P. Você é dos que acreditam que o câncer será curado ou se tornará crônico?
R.
Haverá mais pacientes que serão curados do câncer. Mas dizer que o
câncer globalmente se curará me parece um ideal. Acredito que o mais
próximo que temos é poder chegar a torná-lo crônico. O que é preciso é
ter objetivos alcançáveis.
P. Qual é o caminho para isso?
R.
A medicina de precisão. É mais difícil, pelos custos e recursos,
encontrar as alterações que o paciente carrega em seus genes. Mas é para
isso que nos encaminhamos: nem todos os pacientes são iguais e não
podemos tratar todos igualmente.
P. É sustentável a medicina de precisão?
R.
Esse é o problema. Provavelmente será preciso fazer um investimento
superior no diagnóstico, porque é preciso somar toda a parte de
diagnóstico molecular. E direcionamos o tratamento para um nicho menor,
sim, mas temos maiores chances de sucesso.
P. A Sociedade Europeia de Oncologia Médica defende o pagamento dos fármacos segundo os resultados obtidos no paciente.
R. É uma boa opção tentar intercalar estas medidas que tornam o sistema mais sustentável. E isto envolve a indústria farmacêutica também. O que queremos, afinal, é que todos os nossos pacientes tenham disponibilidade de fármacos.
P. O código postal influi no prognóstico do paciente?

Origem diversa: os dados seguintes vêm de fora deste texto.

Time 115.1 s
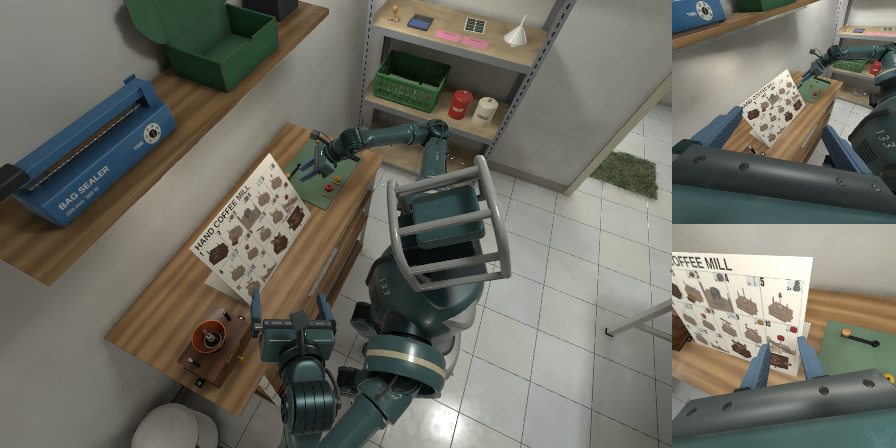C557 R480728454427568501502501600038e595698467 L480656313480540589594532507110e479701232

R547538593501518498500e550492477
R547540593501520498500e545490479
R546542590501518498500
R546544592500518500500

R. Muito. Na Espanha, cada comunidade [região] decide se um fármaco deve ou não ser aprovado. A equidade não é homogênea.
P. Faltam recursos?
R. Se tivéssemos mais, tudo seria mais fácil. Para o pâncreas, destina-se muito pouco ainda.
P.
Ezequiel Emanuel, um dos artífices do Obamacare, diz que não quer viver
além dos 75 anos. Rejeita prolongar a vida “porque sim”. Com uma maior
sobrevivência ao câncer, estamos desafiando a natureza?
R.
Acho que não. E também a natureza está nos pregando peças. Quando vejo
essa gente tão jovem com essas enfermidades, não entendo. Não deu tempo
de acumular toxicidade e, mesmo assim, eles têm estes tumores. Tem
muitas coisas que nós não controlamos ainda. Centramo-nos no que
sabemos: não fumar, comer bem…, mas isto não nos assegura que não vamos
ter câncer. E, se tivermos, então a natureza nos pregou uma peça.

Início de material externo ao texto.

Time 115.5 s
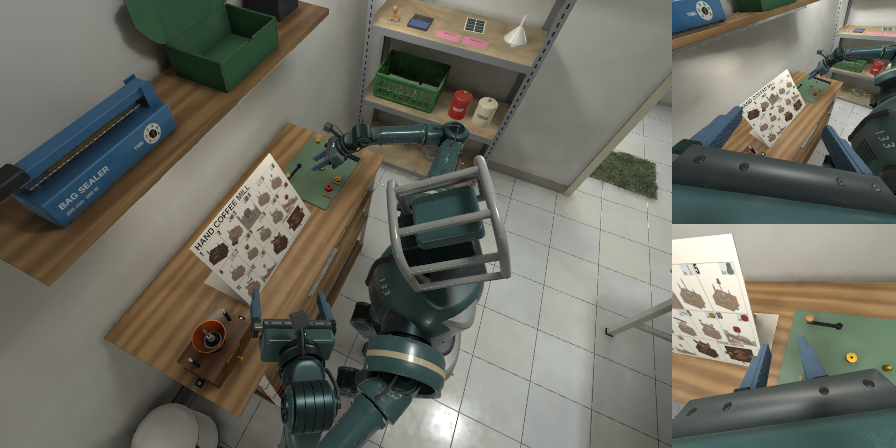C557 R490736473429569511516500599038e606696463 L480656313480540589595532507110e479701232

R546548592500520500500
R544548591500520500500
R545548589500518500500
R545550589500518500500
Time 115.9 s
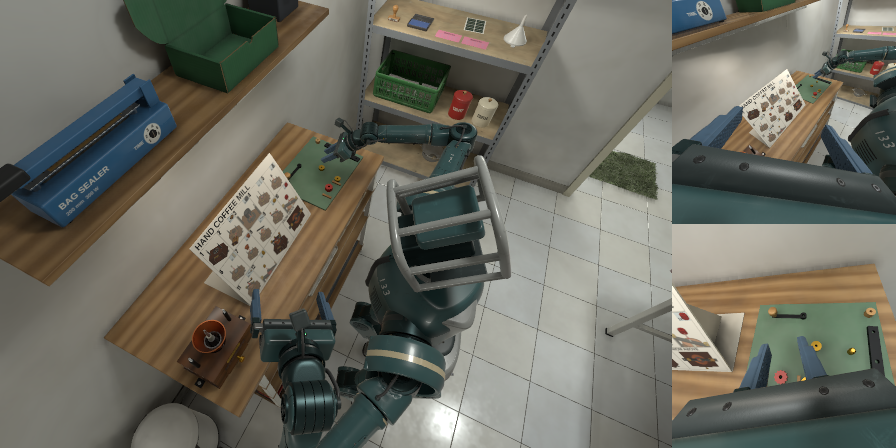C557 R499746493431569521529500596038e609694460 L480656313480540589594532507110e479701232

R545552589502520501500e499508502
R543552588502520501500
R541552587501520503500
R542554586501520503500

P. Há pacientes que decidem deixar de lutar e que não querem sofrer mais. O que opina da eutanásia?
R.
Minha mentalidade é a de lutar enquanto se puder, gastar todos os
cartuchos. E, depois, uma boa paliação, um bom acompanhamento. Daí para
frente, não é trabalho do médico poder acabar com uma vida. Defendo que
se possa acompanhar até o final, não além. Eu acabar com uma vida é algo
que não poderia fazer por minhas crenças, porque me dizem que não é
minha responsabilidade.
P. Você não se atreveria?
R.
Não é que não me atreva, é que não estou de acordo. Acredito que não
somos ninguém para antecipar a morte de uma pessoa. É preciso
acompanhá-la e, para isso, lhe dar fármacos que inclusive podem abreviar
um pouco a vida do paciente, porque podem causar uma pequena depressão
respiratória, mas isto é diferente de que você ativamente acabe com a
vida de um paciente. Tudo bem que um paciente peça e que haja um grupo
de médicos que faça, mas eu não poderia participar disso.

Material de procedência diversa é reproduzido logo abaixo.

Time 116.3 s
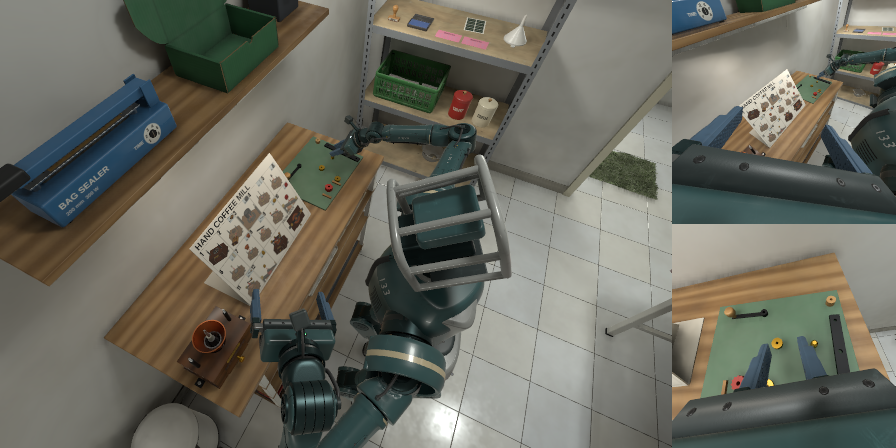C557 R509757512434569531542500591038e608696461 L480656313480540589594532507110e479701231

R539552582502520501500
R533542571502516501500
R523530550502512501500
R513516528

P. Como concilia a ciência e a fé?
R.
É muito compatível. A mentalidade científica tem que estar presente,
porque é a única forma de vencer esta doença. A religiosidade é o que me
permite empatizar com o doente, dá um pouco de sentido a minha
profissão. A fé me ajuda a entender a vida, a morte, e que andam juntas,
que você nasce sabendo que morrerá. Cada oncologista tem que encontrar
sua fonte de empatia. A minha é esta.
P. Ainda há mais homens que mulheres nesse universo. É mais difícil para vocês?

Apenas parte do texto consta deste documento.